命を懸けて戦う仲間たちを守りたい、失いたくないと思ったからこそ、血の滲むような鍛錬にも耐え抜くことができた。
「ふざけんな……。ふざけんじゃねえ……!」
ナハトは地面を叩くと、呻くように叫んだ。
「お前は俺を見下してればいいんだ! 俺がお前にそうしてたように! なのに……俺と対等な目線で喋ろうとするんじゃねえ!」
「対等だよ。俺たちは」
俺はナハトに告げる。
「どれだけ墜ちたとしても、お前は俺の仲間だったんだ」
「止めろ……! そんな目で俺を見るんじゃねえ! 俺はなあ! お前のそういうところが昔からずっと嫌いだったんだ!」
その時だった。
魔力が尽きたからだろう。ナハトの体躯が灰になり始めた。その間もずっと、奴は俺に対する怨嗟の声を吐き続けた。

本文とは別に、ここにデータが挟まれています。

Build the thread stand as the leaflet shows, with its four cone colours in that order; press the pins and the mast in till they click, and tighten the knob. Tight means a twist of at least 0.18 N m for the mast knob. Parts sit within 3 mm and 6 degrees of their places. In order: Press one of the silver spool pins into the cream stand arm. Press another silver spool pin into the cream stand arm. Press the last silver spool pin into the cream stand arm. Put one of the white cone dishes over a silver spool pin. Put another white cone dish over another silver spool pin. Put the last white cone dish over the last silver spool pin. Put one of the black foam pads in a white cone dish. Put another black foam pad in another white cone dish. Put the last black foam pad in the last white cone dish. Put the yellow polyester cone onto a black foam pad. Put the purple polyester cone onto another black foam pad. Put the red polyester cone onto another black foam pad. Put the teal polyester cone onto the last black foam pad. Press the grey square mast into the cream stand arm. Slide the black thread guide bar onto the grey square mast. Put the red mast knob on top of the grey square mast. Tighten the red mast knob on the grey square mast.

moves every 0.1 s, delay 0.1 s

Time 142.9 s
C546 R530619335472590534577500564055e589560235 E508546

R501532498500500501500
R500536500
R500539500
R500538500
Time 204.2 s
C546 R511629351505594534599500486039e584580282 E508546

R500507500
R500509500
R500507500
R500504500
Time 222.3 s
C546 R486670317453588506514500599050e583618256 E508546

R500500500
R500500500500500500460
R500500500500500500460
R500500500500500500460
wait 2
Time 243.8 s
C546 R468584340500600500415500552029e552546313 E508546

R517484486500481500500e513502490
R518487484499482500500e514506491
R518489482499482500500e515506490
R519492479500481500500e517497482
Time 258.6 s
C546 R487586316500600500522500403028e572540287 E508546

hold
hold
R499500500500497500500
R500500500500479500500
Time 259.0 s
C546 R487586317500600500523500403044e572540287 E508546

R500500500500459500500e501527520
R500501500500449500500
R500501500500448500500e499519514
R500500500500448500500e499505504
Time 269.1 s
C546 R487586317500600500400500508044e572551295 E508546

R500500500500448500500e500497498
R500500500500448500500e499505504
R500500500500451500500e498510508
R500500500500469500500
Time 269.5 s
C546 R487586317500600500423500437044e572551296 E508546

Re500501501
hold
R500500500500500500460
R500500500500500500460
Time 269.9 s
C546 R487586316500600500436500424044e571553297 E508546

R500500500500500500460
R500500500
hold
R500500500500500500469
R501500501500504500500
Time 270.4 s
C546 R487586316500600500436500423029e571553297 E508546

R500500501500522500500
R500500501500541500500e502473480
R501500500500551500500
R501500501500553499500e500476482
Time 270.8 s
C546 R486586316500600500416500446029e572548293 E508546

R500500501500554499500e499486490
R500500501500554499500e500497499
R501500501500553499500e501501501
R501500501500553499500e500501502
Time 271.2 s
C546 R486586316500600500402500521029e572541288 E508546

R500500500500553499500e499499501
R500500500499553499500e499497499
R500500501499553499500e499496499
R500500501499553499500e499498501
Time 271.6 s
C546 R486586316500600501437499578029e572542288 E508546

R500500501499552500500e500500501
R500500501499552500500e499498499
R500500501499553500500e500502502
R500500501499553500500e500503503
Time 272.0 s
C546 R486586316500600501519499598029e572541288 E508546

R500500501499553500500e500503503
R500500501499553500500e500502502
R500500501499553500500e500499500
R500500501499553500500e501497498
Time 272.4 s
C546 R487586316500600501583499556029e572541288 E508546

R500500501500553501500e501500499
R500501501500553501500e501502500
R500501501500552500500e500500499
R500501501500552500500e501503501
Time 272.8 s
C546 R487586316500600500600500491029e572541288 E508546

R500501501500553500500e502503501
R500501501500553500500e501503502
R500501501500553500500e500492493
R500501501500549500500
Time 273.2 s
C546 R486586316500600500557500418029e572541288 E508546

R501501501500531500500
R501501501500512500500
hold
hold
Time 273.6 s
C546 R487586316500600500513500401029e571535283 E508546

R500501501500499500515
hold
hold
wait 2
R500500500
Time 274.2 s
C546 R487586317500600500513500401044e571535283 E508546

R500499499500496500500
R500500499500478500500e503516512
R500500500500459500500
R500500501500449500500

「俺がどれだけお前を罵倒しても、まるで言い返してこないところも! ことさらに自分の手柄を主張したりしないところも! 何もかも受け入れるところも! その全部が、殺してやりたいくらいに嫌いだった!」
俺は散り際のナハトの言葉を、ただ黙って受け止めていた。
散々、俺のことを力の限りに罵っていたナハトだったが、その間も消滅は進み、肩から上の部分以外は消えてしまっていた。
「……ジーク!!」
もう後、一言か二言しか吐く猶予は残されていない。そんな状況になった時、ナハトはふいに言葉を止めた。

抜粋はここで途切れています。